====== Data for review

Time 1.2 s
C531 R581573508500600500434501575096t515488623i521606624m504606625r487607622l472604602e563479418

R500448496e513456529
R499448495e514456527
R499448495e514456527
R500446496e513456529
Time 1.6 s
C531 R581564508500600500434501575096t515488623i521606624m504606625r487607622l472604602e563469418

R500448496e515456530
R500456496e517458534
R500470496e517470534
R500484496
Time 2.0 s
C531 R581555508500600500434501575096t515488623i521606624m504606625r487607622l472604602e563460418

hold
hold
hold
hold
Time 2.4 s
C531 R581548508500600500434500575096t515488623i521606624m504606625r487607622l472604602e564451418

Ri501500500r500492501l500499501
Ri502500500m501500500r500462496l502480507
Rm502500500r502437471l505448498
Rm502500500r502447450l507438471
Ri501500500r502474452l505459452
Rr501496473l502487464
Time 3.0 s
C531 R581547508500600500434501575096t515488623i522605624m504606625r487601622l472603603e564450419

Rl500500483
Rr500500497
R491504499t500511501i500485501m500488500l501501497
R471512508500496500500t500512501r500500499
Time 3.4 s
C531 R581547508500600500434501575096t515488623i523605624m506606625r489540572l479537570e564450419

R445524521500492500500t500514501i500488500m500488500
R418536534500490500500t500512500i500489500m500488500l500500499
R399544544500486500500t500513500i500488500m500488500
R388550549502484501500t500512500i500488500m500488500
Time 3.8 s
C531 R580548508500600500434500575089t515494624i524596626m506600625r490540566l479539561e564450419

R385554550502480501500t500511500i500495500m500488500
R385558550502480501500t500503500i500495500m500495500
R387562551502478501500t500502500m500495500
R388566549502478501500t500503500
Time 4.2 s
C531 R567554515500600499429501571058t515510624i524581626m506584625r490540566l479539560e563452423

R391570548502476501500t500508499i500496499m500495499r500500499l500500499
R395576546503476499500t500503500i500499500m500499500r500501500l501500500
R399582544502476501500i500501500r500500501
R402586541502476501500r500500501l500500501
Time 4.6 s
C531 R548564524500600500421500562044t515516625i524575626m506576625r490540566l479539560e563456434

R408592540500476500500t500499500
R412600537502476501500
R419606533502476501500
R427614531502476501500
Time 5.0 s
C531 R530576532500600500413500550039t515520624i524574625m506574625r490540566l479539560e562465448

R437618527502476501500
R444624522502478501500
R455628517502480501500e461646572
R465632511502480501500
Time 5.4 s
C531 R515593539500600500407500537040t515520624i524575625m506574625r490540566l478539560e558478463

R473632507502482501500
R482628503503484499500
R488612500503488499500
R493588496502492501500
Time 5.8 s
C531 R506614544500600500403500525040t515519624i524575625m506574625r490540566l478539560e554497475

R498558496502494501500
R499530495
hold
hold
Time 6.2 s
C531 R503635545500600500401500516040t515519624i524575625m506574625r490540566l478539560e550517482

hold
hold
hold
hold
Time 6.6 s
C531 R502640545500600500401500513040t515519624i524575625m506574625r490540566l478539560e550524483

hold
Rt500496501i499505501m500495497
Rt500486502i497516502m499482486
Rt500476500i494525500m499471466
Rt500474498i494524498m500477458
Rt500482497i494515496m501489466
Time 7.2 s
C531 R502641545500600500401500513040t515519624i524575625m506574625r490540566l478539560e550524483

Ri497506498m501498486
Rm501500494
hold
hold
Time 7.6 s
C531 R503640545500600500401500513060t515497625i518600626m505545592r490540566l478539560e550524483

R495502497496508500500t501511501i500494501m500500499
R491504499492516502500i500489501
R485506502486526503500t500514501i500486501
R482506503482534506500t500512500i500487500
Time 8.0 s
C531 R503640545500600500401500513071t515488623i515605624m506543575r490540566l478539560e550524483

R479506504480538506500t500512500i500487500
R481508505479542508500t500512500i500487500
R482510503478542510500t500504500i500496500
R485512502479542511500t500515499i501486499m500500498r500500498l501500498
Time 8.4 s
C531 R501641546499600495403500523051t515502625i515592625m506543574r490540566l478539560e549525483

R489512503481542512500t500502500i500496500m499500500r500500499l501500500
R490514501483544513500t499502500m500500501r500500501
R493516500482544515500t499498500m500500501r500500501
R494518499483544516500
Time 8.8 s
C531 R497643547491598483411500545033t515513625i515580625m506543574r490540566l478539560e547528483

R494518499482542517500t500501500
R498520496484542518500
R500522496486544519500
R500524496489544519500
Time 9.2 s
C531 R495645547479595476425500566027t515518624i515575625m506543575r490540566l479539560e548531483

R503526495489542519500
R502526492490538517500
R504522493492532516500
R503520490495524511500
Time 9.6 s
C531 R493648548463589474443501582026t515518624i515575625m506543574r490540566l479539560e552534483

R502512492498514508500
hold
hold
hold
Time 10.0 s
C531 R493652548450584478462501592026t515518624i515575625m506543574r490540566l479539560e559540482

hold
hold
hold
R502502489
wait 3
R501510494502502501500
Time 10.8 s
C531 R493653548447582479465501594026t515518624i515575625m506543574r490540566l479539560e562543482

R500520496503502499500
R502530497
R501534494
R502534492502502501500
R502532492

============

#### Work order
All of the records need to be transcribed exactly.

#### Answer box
Time 1.2 s
C531 R581573508500600500434501575096t515488623i521606624m504606625r487607622l472604602e563479418

R500448496e513456529
R499448495e514456527
R499448495e514456527
R500446496e513456529
Time 1.6 s
C531 R581564508500600500434501575096t515488623i521606624m504606625r487607622l472604602e563469418

R500448496e515456530
R500456496e517458534
R500470496e517470534
R500484496
Time 2.0 s
C531 R581555508500600500434501575096t515488623i521606624m504606625r487607622l472604602e563460418

hold
hold
hold
hold
Time 2.4 s
C531 R581548508500600500434500575096t515488623i521606624m504606625r487607622l472604602e564451418

Ri501500500r500492501l500499501
Ri502500500m501500500r500462496l502480507
Rm502500500r502437471l505448498
Rm502500500r502447450l507438471
Ri501500500r502474452l505459452
Rr501496473l502487464
Time 3.0 s
C531 R581547508500600500434501575096t515488623i522605624m504606625r487601622l472603603e564450419

Rl500500483
Rr500500497
R491504499t500511501i500485501m500488500l501501497
R471512508500496500500t500512501r500500499
Time 3.4 s
C531 R581547508500600500434501575096t515488623i523605624m506606625r489540572l479537570e564450419

R445524521500492500500t500514501i500488500m500488500
R418536534500490500500t500512500i500489500m500488500l500500499
R399544544500486500500t500513500i500488500m500488500
R388550549502484501500t500512500i500488500m500488500
Time 3.8 s
C531 R580548508500600500434500575089t515494624i524596626m506600625r490540566l479539561e564450419

R385554550502480501500t500511500i500495500m500488500
R385558550502480501500t500503500i500495500m500495500
R387562551502478501500t500502500m500495500
R388566549502478501500t500503500
Time 4.2 s
C531 R567554515500600499429501571058t515510624i524581626m506584625r490540566l479539560e563452423

R391570548502476501500t500508499i500496499m500495499r500500499l500500499
R395576546503476499500t500503500i500499500m500499500r500501500l501500500
R399582544502476501500i500501500r500500501
R402586541502476501500r500500501l500500501
Time 4.6 s
C531 R548564524500600500421500562044t515516625i524575626m506576625r490540566l479539560e563456434

R408592540500476500500t500499500
R412600537502476501500
R419606533502476501500
R427614531502476501500
Time 5.0 s
C531 R530576532500600500413500550039t515520624i524574625m506574625r490540566l479539560e562465448

R437618527502476501500
R444624522502478501500
R455628517502480501500e461646572
R465632511502480501500
Time 5.4 s
C531 R515593539500600500407500537040t515520624i524575625m506574625r490540566l478539560e558478463

R473632507502482501500
R482628503503484499500
R488612500503488499500
R493588496502492501500
Time 5.8 s
C531 R506614544500600500403500525040t515519624i524575625m506574625r490540566l478539560e554497475

R498558496502494501500
R499530495
hold
hold
Time 6.2 s
C531 R503635545500600500401500516040t515519624i524575625m506574625r490540566l478539560e550517482

hold
hold
hold
hold
Time 6.6 s
C531 R502640545500600500401500513040t515519624i524575625m506574625r490540566l478539560e550524483

hold
Rt500496501i499505501m500495497
Rt500486502i497516502m499482486
Rt500476500i494525500m499471466
Rt500474498i494524498m500477458
Rt500482497i494515496m501489466
Time 7.2 s
C531 R502641545500600500401500513040t515519624i524575625m506574625r490540566l478539560e550524483

Ri497506498m501498486
Rm501500494
hold
hold
Time 7.6 s
C531 R503640545500600500401500513060t515497625i518600626m505545592r490540566l478539560e550524483

R495502497496508500500t501511501i500494501m500500499
R491504499492516502500i500489501
R485506502486526503500t500514501i500486501
R482506503482534506500t500512500i500487500
Time 8.0 s
C531 R503640545500600500401500513071t515488623i515605624m506543575r490540566l478539560e550524483

R479506504480538506500t500512500i500487500
R481508505479542508500t500512500i500487500
R482510503478542510500t500504500i500496500
R485512502479542511500t500515499i501486499m500500498r500500498l501500498
Time 8.4 s
C531 R501641546499600495403500523051t515502625i515592625m506543574r490540566l478539560e549525483

R489512503481542512500t500502500i500496500m499500500r500500499l501500500
R490514501483544513500t499502500m500500501r500500501
R493516500482544515500t499498500m500500501r500500501
R494518499483544516500
Time 8.8 s
C531 R497643547491598483411500545033t515513625i515580625m506543574r490540566l478539560e547528483

R494518499482542517500t500501500
R498520496484542518500
R500522496486544519500
R500524496489544519500
Time 9.2 s
C531 R495645547479595476425500566027t515518624i515575625m506543575r490540566l479539560e548531483

R503526495489542519500
R502526492490538517500
R504522493492532516500
R503520490495524511500
Time 9.6 s
C531 R493648548463589474443501582026t515518624i515575625m506543574r490540566l479539560e552534483

R502512492498514508500
hold
hold
hold
Time 10.0 s
C531 R493652548450584478462501592026t515518624i515575625m506543574r490540566l479539560e559540482

hold
hold
hold
R502502489
wait 3
R501510494502502501500
Time 10.8 s
C531 R493653548447582479465501594026t515518624i515575625m506543574r490540566l479539560e562543482

R500520496503502499500
R502530497
R501534494
R502534492502502501500
R502532492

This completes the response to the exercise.